Atomic-layer doping of SiGe heterostructures for atomic-precision donor devices

TL;DR

This paper demonstrates atomic-layer phosphorus doping of SiGe heterostructures compatible with atomic-precision fabrication, revealing electron localization primarily in the donor layer through transport measurements and modeling.

Contribution

It introduces a process for post-growth atomic-layer doping of SiGe heterostructures suitable for atomic-precision fabrication, with detailed characterization and modeling of electron localization.

Findings

Doped heterostructures exhibit high electron density and mobility similar to pure Si and Ge.

Electrons are mainly localized in the donor layer, not in a buried Si well.

The process preserves substrate structure and elastic state for atomic-precision applications.

Abstract

As a first step to porting scanning tunneling microscopy methods of atomic-precision fabrication to a strained-Si/SiGe platform, we demonstrate post-growth P atomic-layer doping of SiGe heterostructures.
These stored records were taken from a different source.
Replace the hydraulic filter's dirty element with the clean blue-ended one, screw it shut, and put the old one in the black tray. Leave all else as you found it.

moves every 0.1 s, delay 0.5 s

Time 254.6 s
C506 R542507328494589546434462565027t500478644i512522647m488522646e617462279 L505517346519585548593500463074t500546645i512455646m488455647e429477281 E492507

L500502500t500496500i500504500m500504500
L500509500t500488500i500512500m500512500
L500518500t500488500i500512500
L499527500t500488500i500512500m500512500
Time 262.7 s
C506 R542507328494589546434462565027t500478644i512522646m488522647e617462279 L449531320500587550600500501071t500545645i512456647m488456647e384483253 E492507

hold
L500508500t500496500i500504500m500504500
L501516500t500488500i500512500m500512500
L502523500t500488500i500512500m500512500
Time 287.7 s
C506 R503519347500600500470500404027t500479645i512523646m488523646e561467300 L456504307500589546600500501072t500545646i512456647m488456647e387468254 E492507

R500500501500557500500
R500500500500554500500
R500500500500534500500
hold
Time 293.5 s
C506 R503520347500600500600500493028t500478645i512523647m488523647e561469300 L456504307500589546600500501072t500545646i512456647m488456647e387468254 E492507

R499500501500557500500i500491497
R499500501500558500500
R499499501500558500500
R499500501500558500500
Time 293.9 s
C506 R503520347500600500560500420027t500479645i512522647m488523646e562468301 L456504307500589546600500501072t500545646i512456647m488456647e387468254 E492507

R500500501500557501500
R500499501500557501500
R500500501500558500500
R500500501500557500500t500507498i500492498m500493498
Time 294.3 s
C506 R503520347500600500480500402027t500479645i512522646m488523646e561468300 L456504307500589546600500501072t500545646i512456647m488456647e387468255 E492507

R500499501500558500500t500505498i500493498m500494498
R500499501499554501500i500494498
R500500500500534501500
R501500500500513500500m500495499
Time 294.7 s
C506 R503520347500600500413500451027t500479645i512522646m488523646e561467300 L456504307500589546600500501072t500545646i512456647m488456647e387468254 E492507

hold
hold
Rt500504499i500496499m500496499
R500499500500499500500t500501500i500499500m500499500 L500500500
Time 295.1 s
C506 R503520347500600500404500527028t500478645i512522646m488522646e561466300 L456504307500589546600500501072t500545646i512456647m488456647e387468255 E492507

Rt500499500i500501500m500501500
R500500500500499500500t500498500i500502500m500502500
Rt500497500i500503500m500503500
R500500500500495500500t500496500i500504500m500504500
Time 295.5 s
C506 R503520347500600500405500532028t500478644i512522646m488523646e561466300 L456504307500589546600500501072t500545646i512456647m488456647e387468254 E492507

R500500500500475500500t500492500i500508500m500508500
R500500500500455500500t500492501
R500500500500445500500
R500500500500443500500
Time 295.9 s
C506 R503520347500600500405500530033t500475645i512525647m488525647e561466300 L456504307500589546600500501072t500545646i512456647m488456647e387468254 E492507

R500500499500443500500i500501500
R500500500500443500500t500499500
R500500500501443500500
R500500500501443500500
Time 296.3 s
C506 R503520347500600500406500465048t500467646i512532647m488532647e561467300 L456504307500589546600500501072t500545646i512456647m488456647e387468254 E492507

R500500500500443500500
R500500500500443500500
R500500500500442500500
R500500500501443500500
To preserve the substrate structure and elastic state, we use a T $\leq 800^\circ$C process to prepare clean Si$_{0.86}$Ge$_{0.14}$ surfaces suitable for atomic-precision fabrication. P-saturated atomic-layer doping is incorporated and capped with epitaxial Si under a thermal budget compatible with atomic-precision fabrication. Hall measurements at T$=0.3$ K show that the doped heterostructure has R$_{\square}=570\pm30$ $\Omega$, yielding an electron density $n_{e}=2.1\pm0.1\times10^{14}$cm$^{-2}$ and mobility $\mu_e=52\pm3$ cm$^{2}$ V$^{-1}$ s$^{-1}$, similar to saturated atomic-layer doping in pure Si and Ge. The magnitude of $\mu_e$ and the complete absence of Shubnikov-de Haas oscillations in magnetotransport measurements indicate that electrons are overwhelmingly localized in the donor layer, and not within a nearby buried Si well. This conclusion is supported by self-consistent Schr\"odinger-Poisson calculations that predict electron occupation primarily in the donor layer.